Separazione consensuale: senza avvocato, in tempi brevi e a basso costo
di Maria Monteleone
I coniugi possono separarsi legalmente in modo celere, economico e senza bisogno dell’assistenza di un avvocato, quando scelgano una separazione di tipo “consensuale”.
Si può procedere alla separazione consensuale quando vi sia l’accordo di entrambi i coniugi sulla cessazione degli effetti civili del matrimonio (cioè, entrambi vogliano separarsi) e su tutti i connessi aspetti patrimoniali (misura e modalità dell’assegno di mantenimento per il coniuge e i figli).
Se la coppia ha dei figli è necessario, inoltre, un accordo relativo al loro affidamento e mantenimento, che non sia in contrasto con l’interesse dei figli stessi [1].
Per portare a compimento la procedura di separazione, la coppia (o il singolo coniuge) deve compilare e firmare un apposito atto di ricorso [2], con il quale chiede al Tribunale la separazione alle condizioni già pre-concordate con l’ex partner. Il ricorso deve essere depositato presso la cancelleria del Tribunale competente [3]. Vi dovranno essere allegati i seguenti documenti:
1) estratto dell’atto di matrimonio, rilasciato dal Comune in cui esso è stato celebrato;
2) stato di famiglia;
3) certificato di residenza dei coniugi;
4) nota di iscrizione a ruolo per le cause ordinarie.
Entro cinque giorni dal deposito del ricorso e dei suddetti documenti, il Presidente del Tribunale fissa l’udienza di comparizione dei coniugi dinanzi a sé. Si consiglia, pertanto, di recarsi, di tanto in tanto, dopo il deposito del ricorso, in cancelleria, onde verificare che la data di udienza sia stata stabilita e tenerne memoria.
In udienza, i coniugi devono comparire personalmente e (eventualmente) confermare la volontà di separarsi alle condizioni che hanno già indicato nel ricorso. Nulla vieta, ovviamente, che nel frattempo gli stessi abbiano trovato un accordo, decidendo di tornare insieme. In tal caso, gli sposi potranno anche evitare di presentarsi in Tribunale.
Confermata la volontà di separazione, il giudice verifica che gli accordi di separazione sianolegittimi e, in caso affermativo, omologa la separazione dichiarandoli efficaci. La separazione consensuale, infatti, per essere efficace, deve essere omologata dal Tribunale. L’omologa non è nient’altro che una sorta di “visto”, un controllo sulla conformità e compatibilità degli accordi di separazione alla legge, che conferma la validità della separazione stessa. È un procedimento che si instaura d’ufficio, senza la necessità di alcuna specifica ed ulteriore domanda da parte dei coniugi.
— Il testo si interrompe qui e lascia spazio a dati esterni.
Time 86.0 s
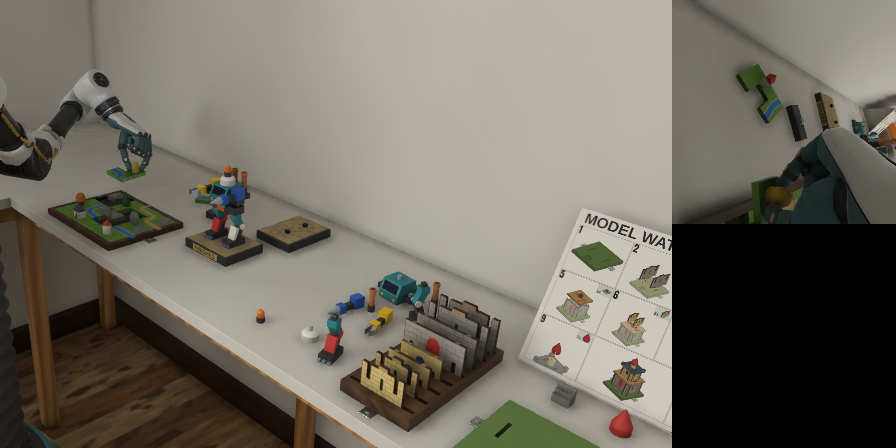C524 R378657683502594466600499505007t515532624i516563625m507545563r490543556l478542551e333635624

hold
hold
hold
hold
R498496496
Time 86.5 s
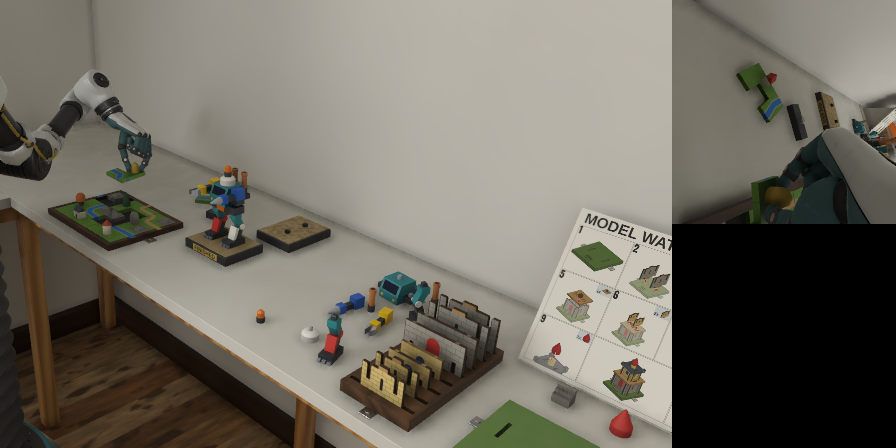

Il giudice deve prestare particolare attenzione all’accordo che i coniugi hanno raggiunto per iltrattamento della prole a seguito della separazione. Infatti, nel caso in cui tale accordo risulti in contrasto con gli interessi dei figli, specie se minorenni, il giudice può riconvocare i genitori, invitandoli a modificare le condizioni dell’accordo. Se questi non vogliono apportare le modifiche suggerite loro dal giudice o comunque non riescono a trovare una soluzione idonea, il giudice può rifiutare l’omologazione della separazione [4].
Quando manca il consenso di entrambi i coniugi o questi non riescono a trovare pacificamente un accordo sugli aspetti familiari, economici e patrimoniali della separazione, bisogna abbandonare la prospettiva di una separazione consensuale e ricorrere invece allaseparazione giudiziale, la quale comporta l’assistenza necessaria di un legale per ciascun coniuge e l’instaurazione di un vero e proprio contenzioso, con tutti i costi e i lunghi tempi processuali che questo comporta.
[1] Art. 158 cod. civ.
[2] Si tratta di un modulo prestampato disponibile presso la cancelleria del tribunale o scaricabile da internet.
[3] Se il ricorso è presentato da entrambi i coniugi, il tribunale competente è quello del luogo dell’ultima residenza comune dei coniugi; se è presentato da un solo coniuge, il tribunale è quello del luogo di residenza o domicilio dell’altro coniuge (art. 706 cod. proc. civ.).
[4] Art. 158, c. 2, cod. civ. È importante sottolineare che il giudice non può mai sindacare la scelta dei coniugi di separarsi ma soltanto le scelte relative al trattamento dei figli, qualora esse siano in palese contrasto con gli interessi e le esigenze di vita di questi.